Current designs of safety systems and protective actions are such that certain safety functions of a nuclear power plant may be bypassed or made inoperable during the performance of periodic tests or maintenance. Regulatory Guide 1.118, Periodic Testing of Electric Power and Protection Systems Rev. 1 of RG 1.47, Page 3

(Ref. 4), endorses IEEE Std 338-1987, IEEE Standard Criteria for the Periodic Surveillance Testing of Nuclear Power Generating Station Safety Systems (Ref. 5), as an acceptable method for the periodic testing of electric power and protection systems. Generally, the plants administrative procedures require that the operator give permission before the initiation of any activity that would or could affect a safety system. The decision to grant such permission should be based on knowledge of the operating status of the safety systems, the extent to which the activity will affect those systems, and whether that effect is permissible within the provisions of the license. Experience at operating plants, however, suggests that when the measures used to indicate inoperable status consist solely of administrative procedures, the operator is not always fully aware of the ramifications of each bypassed or inoperable component. An automatic indication display of any bypass or inoperability in a safety system supplements administrative procedures and aids the operator. Clause 5.16 of IEEE Std 338-1987 states that indication should be provided in the control room if a portion of the safety system is inoperable or bypassed. Systems that are frequently placed in bypass or inoperative condition for the purposes of testing should have automatic indication.

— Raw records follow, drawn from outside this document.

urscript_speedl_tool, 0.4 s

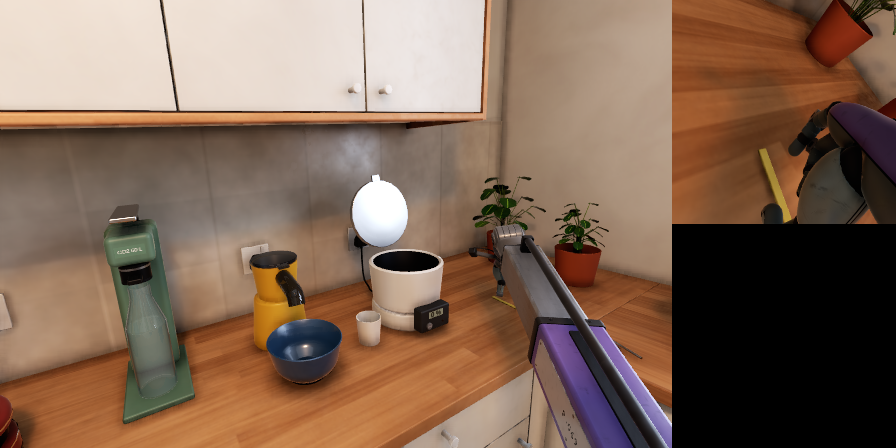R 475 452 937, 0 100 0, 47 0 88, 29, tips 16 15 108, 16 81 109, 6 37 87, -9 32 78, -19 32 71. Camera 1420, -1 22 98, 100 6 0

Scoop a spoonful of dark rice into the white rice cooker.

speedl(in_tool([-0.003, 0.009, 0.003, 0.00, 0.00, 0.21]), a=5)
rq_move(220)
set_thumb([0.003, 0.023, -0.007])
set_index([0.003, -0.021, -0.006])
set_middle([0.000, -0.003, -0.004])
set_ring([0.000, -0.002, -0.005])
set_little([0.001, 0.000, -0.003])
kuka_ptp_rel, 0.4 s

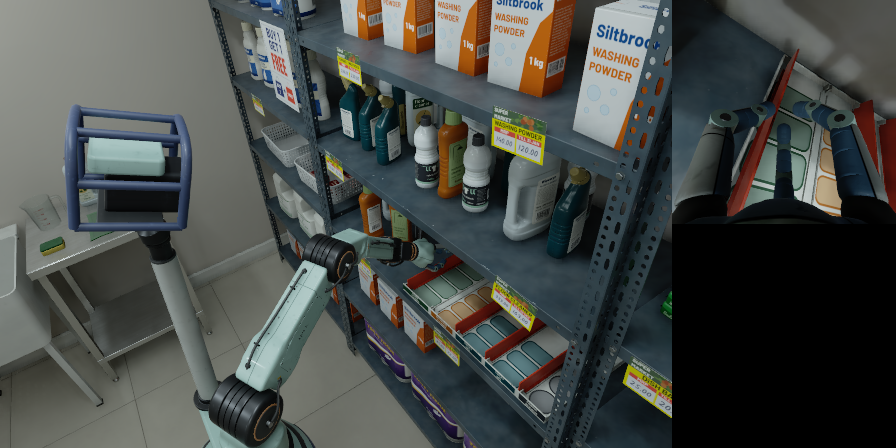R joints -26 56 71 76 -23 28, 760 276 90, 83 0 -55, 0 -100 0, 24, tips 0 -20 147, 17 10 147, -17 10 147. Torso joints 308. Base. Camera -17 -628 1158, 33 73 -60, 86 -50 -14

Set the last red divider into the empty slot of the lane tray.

Digital computer-based I&C systems make extensive use of self-testing. Digital computer-based I&C systems, if designed, installed, operated, or maintained improperly, are more prone to different kinds of failures than traditional analog systems. Self-testing and watchdog timers should reduce the time to detect and identify failures. Computer self-testing is most effective at detecting random hardware failures.

A bypass and inoperable status indication system should include a capability of ensuring its operable status during normal plant operation to the extent that the indicating and annunciating function can be verified.

However, the bypass and inoperable status indication system should be designed to avoid erroneous bypass indications. If the use of self-testing in digital computer-based I&C systems causes a protective action of some part of a safety system to be bypassed or deliberately rendered inoperative, then this fact should be automatically indicated in the control room.

With regard to surveillance testing, if the protective action of some part of a protection or safety system is bypassed or deliberately rendered inoperative for testing, that fact should be continuously indicated in the control room. Operations staff should also be able to confirm that a bypassed safety system has been properly returned to service. In a given plant design, it may be best to group the bypass indicators according to the dependence of the safety systems on a common electric power supply; for example, the bypass indicators for all engineered safety feature systems that are assigned to one standby power source could be located near the bypass indicator for that source. Other groupings could be acceptable. The arrangement of bypass indicators should enable the operator to determine the status of each safety system and whether continued reactor operation is permissible. When a protective function of a shared system can be bypassed, the control room of each affected unit should receive an indication of that bypass condition. In any design, it may be necessary to include an audible, as well as visual, alarm to attract the operators attention when the status of the safety system changes.

Section 5.8.3.3 of IEEE Std 603-1991 requires that, for an indication of bypasses, the capability shall exist in the control room to manually activate this display indication. The effectiveness of an automatic indicating system is enhanced by including a manual capability to activate the indicators.

Manual capability is useful in displaying those inoperable or bypassed conditions, whether deliberately induced or not, that are not automatically indicated.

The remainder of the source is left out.